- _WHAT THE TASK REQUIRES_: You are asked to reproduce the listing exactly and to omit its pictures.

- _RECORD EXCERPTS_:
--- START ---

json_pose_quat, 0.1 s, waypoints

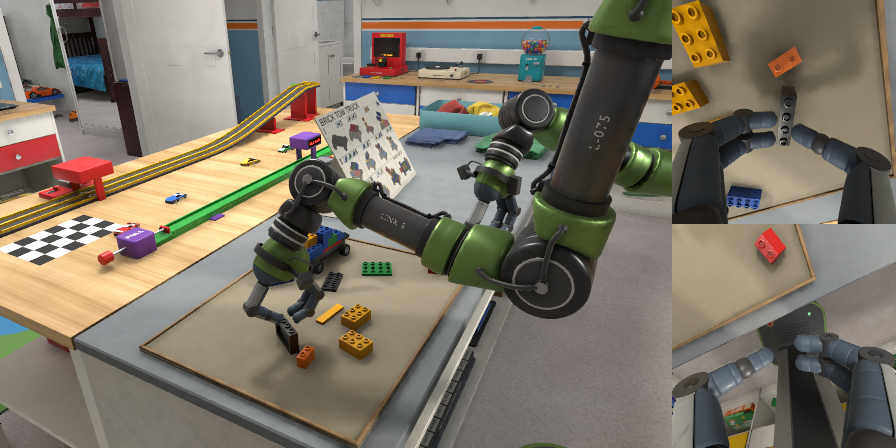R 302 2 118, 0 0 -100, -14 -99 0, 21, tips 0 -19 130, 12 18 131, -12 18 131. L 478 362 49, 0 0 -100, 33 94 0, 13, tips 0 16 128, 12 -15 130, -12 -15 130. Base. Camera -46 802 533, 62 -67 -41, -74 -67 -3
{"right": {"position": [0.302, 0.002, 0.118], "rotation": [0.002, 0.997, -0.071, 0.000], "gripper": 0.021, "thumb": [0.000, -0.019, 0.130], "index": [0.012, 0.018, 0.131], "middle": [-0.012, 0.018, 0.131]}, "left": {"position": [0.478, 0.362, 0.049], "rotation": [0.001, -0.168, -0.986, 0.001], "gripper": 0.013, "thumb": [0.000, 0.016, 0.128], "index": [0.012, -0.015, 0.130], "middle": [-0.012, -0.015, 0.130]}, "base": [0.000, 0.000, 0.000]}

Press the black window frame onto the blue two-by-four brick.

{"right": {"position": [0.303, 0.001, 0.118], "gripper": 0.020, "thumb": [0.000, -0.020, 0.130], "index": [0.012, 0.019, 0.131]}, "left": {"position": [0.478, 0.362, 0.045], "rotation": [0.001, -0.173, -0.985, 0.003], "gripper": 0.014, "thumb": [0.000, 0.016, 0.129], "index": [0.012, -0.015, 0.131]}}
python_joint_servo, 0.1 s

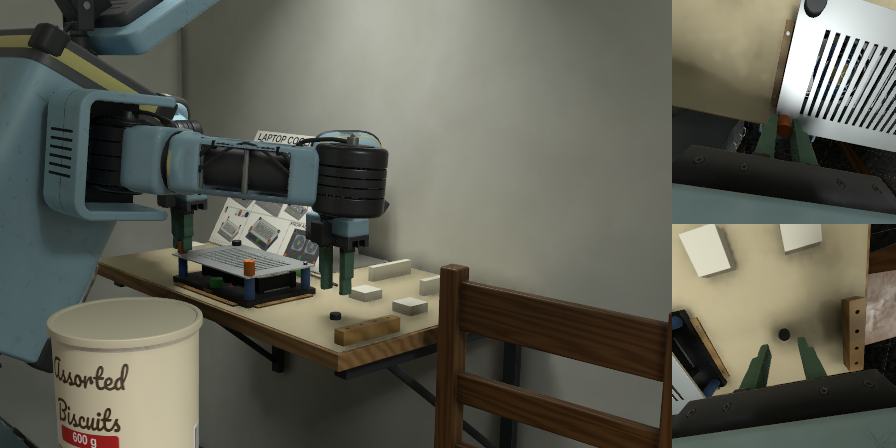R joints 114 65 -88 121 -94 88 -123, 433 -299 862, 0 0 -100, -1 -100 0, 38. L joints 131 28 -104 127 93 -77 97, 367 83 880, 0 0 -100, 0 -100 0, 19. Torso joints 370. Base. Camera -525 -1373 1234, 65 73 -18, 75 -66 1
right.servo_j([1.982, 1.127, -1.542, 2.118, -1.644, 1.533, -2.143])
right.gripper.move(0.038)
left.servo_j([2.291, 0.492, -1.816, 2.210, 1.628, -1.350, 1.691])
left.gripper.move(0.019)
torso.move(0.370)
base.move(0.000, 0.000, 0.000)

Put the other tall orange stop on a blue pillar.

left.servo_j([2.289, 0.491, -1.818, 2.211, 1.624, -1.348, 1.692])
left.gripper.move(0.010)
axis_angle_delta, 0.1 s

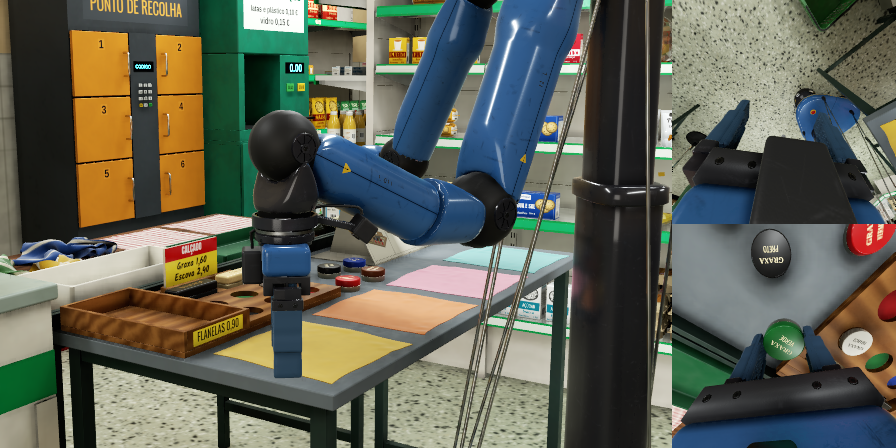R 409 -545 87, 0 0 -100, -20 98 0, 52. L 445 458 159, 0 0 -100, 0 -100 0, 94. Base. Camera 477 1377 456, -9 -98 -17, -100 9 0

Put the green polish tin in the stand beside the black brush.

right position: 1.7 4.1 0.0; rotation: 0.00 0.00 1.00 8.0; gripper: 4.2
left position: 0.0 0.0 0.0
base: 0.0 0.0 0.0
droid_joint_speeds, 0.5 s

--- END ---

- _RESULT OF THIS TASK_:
json_pose_quat, 0.1 s, waypoints

R 302 2 118, 0 0 -100, -14 -99 0, 21, tips 0 -19 130, 12 18 131, -12 18 131. L 478 362 49, 0 0 -100, 33 94 0, 13, tips 0 16 128, 12 -15 130, -12 -15 130. Base. Camera -46 802 533, 62 -67 -41, -74 -67 -3
{"right": {"position": [0.302, 0.002, 0.118], "rotation": [0.002, 0.997, -0.071, 0.000], "gripper": 0.021, "thumb": [0.000, -0.019, 0.130], "index": [0.012, 0.018, 0.131], "middle": [-0.012, 0.018, 0.131]}, "left": {"position": [0.478, 0.362, 0.049], "rotation": [0.001, -0.168, -0.986, 0.001], "gripper": 0.013, "thumb": [0.000, 0.016, 0.128], "index": [0.012, -0.015, 0.130], "middle": [-0.012, -0.015, 0.130]}, "base": [0.000, 0.000, 0.000]}

Press the black window frame onto the blue two-by-four brick.

{"right": {"position": [0.303, 0.001, 0.118], "gripper": 0.020, "thumb": [0.000, -0.020, 0.130], "index": [0.012, 0.019, 0.131]}, "left": {"position": [0.478, 0.362, 0.045], "rotation": [0.001, -0.173, -0.985, 0.003], "gripper": 0.014, "thumb": [0.000, 0.016, 0.129], "index": [0.012, -0.015, 0.131]}}
python_joint_servo, 0.1 s

R joints 114 65 -88 121 -94 88 -123, 433 -299 862, 0 0 -100, -1 -100 0, 38. L joints 131 28 -104 127 93 -77 97, 367 83 880, 0 0 -100, 0 -100 0, 19. Torso joints 370. Base. Camera -525 -1373 1234, 65 73 -18, 75 -66 1
right.servo_j([1.982, 1.127, -1.542, 2.118, -1.644, 1.533, -2.143])
right.gripper.move(0.038)
left.servo_j([2.291, 0.492, -1.816, 2.210, 1.628, -1.350, 1.691])
left.gripper.move(0.019)
torso.move(0.370)
base.move(0.000, 0.000, 0.000)

Put the other tall orange stop on a blue pillar.

left.servo_j([2.289, 0.491, -1.818, 2.211, 1.624, -1.348, 1.692])
left.gripper.move(0.010)
axis_angle_delta, 0.1 s

R 409 -545 87, 0 0 -100, -20 98 0, 52. L 445 458 159, 0 0 -100, 0 -100 0, 94. Base. Camera 477 1377 456, -9 -98 -17, -100 9 0

Put the green polish tin in the stand beside the black brush.

right position: 1.7 4.1 0.0; rotation: 0.00 0.00 1.00 8.0; gripper: 4.2
left position: 0.0 0.0 0.0
base: 0.0 0.0 0.0
droid_joint_speeds, 0.5 s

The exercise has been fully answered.